Some Supplies Available
Gregory Reistad, president of A.J. Pietsch Co. Inc., a custom woodworking firm in Milwaukee, WI, recently completed the renovation of a suite of offices using wormy chestnut. "We used reclaimed wood, taken from barns and other farm buildings, for the job. We used reclaimed chestnut to make a credenza, desk, paneling, flooring, running trim, crown moulding and other pieces for the office. The client liked the rustic, warm look of the wood and the variations in color from light to the very dark markings," Reistad says.

The material came from a firm called Vintage Log Lumber in Renick, WV, and was purchased through Paxton Wood in Chicago, IL. "When we got the material, it had been cleaned - the paint and nails removed. When you work with reclaimed lumber, you have to be careful of nails in the wood, but most of the nails were noticeable because they left a black mark in the wood," Reistad says.

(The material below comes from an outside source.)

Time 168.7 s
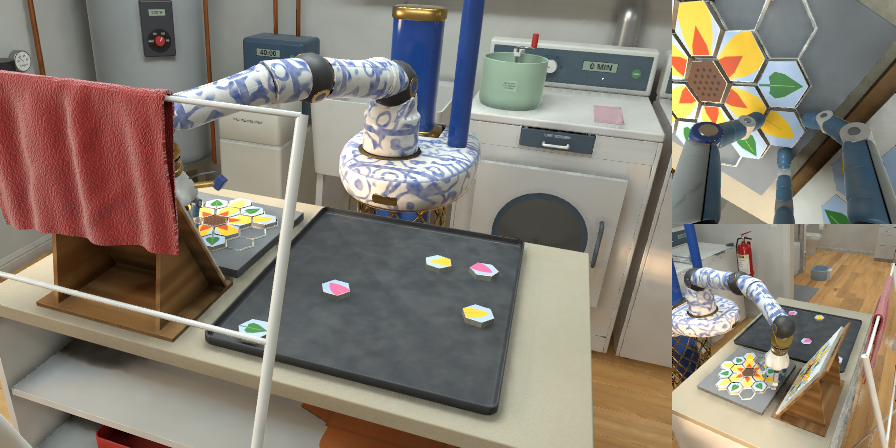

Reistad says the boards varied in widths from 3 to 10 inches and lengths from 5 to 10 feet. "I pulled material for crown moulding first, taking the longest boards. For flooring we cut a herringbone pattern in random widths and tongue and grooved the material."

The Comeback Effort
Attempts to develop a blight-resistant tree and bring back chestnuts to American forests are underway by such groups as the American Chestnut Foundation, the Great Lakes Chestnut Alliance, the Chattanooga Chestnut Tree Project, and the American Chestnut Cooperators' Foundation. The ACCF, like other groups, sponsor educational programs and provide seedlings and information on where and how to plant American chestnuts. The group's cooperating growers have planted 68,252 seedlings and approximately 31,570 seednuts from all-American orchards as of April of this year.

Priorities include the development of blight-resistant American chestnuts and economical biological control measures against chestnut blight in the forest. Gary Griffin, a professor at Virginia Tech (which sponsors the ACCF Web site) writes, "It is not beyond the grasp of science to restore the American chestnut to economic importance. It could be accomplished within the next 50 years."